I recently learned from Marion Scheepers of some interesting results of which this is a particular case. The question of rearranging conditional series was carefully studied in the XIX and early XX centuries, and there seems to be a resurgence of interest in recent years. All I knew until a few months ago was Riemann's rearrangement theorem.

Here are some particular cases of what follows: We have (from Leibniz test) that the following three series converge conditionally: $$ \sum_{n=1}^\infty\frac{(-1)^{n-1}}n,\quad\sum_{n=1}^\infty\frac{(-1)^{n-1}}{\sqrt n},\quad\sum_{n=2}^\infty\frac{(-1)^n}{n\ln n}. $$ However, the rearrangement $$ 1-\frac12-\frac14+\frac13-\frac16-\frac18\dots $$ converges to $1/2$ of the original series; the rearrangement $$ \frac1{2\ln2}-\frac1{3\ln3}-\frac1{5\ln5}+\frac1{4\ln4}-\frac1{6\ln6}-\frac1{8\ln8}\dots $$ converges to exactly the same value as the original series; and the rearrangement $$ 1-\frac1{\sqrt2}-\frac1{\sqrt4}+\frac1{\sqrt3}-\frac1{\sqrt6}-\frac1{\sqrt8}\dots $$ diverges. One would imagine that either this is all very chaotic, or else there is some underlying theory worthy of study.

The following is Martin Ohm's theorem from 1839:

For $p$ and $q$ positive integers rearrange the sequence $$\left(\frac{(−1)^{n-1}} n\right)_{n\ge 1} $$ by taking the first $p$ positive terms, then the first $q$ negative terms, then the next $p$ positive terms, then the next $q$ negative terms, and so on. The rearranged series converges to $$ \ln(2) + \frac12 \ln\left( \frac pq \right). $$

This was generalized by Oscar Schlömilch in 1873 as follows:

Let's say that a sequence $c_1,c_2,\dots$ of real numbers is signwise monotonic iff the sequence $|c_1|,|c_2|,\dots$ of absolute values is monotone. Write $a_1,a_2,\dots$ for the subsequence of positive terms, and $-b_1,-b_2,\dots$ for the subsequence of negative terms.

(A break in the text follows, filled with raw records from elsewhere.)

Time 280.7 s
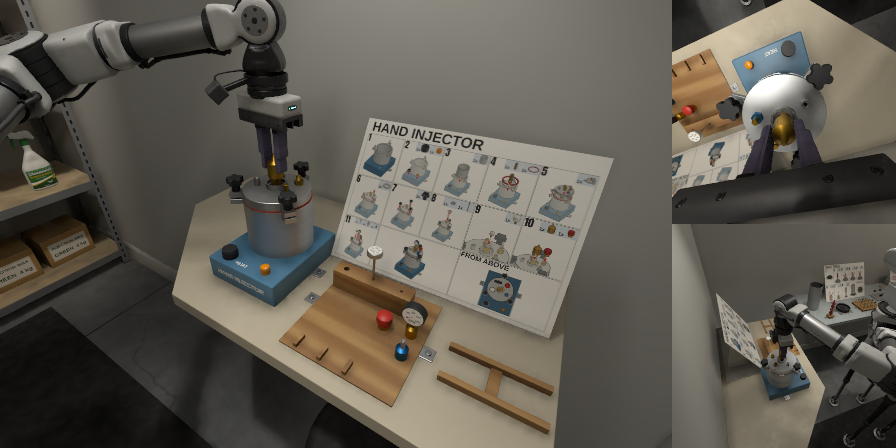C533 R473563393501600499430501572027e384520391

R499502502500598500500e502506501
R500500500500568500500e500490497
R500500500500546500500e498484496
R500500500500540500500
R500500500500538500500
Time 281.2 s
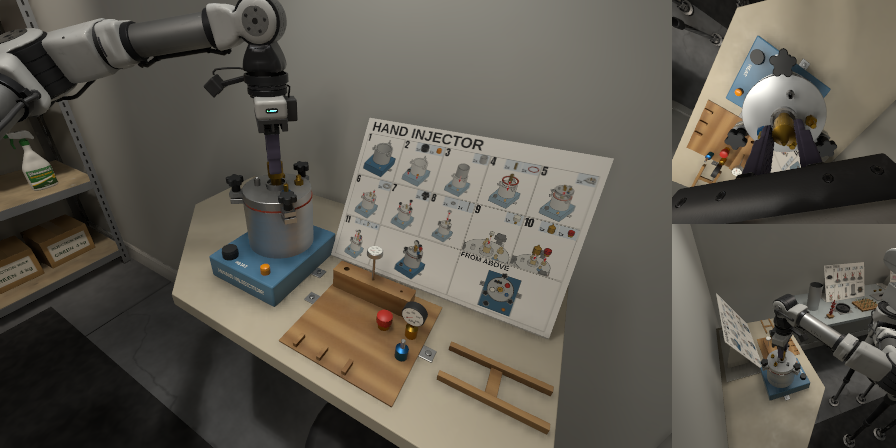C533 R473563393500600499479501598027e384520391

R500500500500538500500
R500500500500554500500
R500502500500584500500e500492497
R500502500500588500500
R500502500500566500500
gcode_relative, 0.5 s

Let $(c_n)_{n\ge1}$ be a signwise monotonic and suppose that $\sum_{n=1}^\infty c_n$ is conditionally convergent. For $p$ and $q$ positive integers, rearrange the sequence by taking the first $p$ positive terms, then the first $q$ negative terms, and so on. The rearranged series converges to $$ \sum_{n=1}^\infty c_n + g\ln\left(\frac pq\right), $$ where $g$ is the limit $\lim_{n\to\infty}n a_n$, if it exists.

Soon after, Alfred Pringsheim obtained some general results. In 1883 he proved three theorems (one of which was discovered defective as a consequence of Marion's work). Here is a quick summary of some of Marion's results, that extend Pringsheim's work:

For signwise monotone sequences $c_1,c_2,\dots$, given a subset $A\subseteq{\mathbb N}$, let $f_A(n)=a_j$ if $n$ is the $j$th element of $A$, and $f_A(n)=-b_j$ if $n$ is the $j$th element of ${\mathbb N}\setminus A$.

Write $d(A)$ for $\displaystyle \lim_{n\to\infty}\frac {|\{k\in A\mid k\le n\}|}n$, if it exists.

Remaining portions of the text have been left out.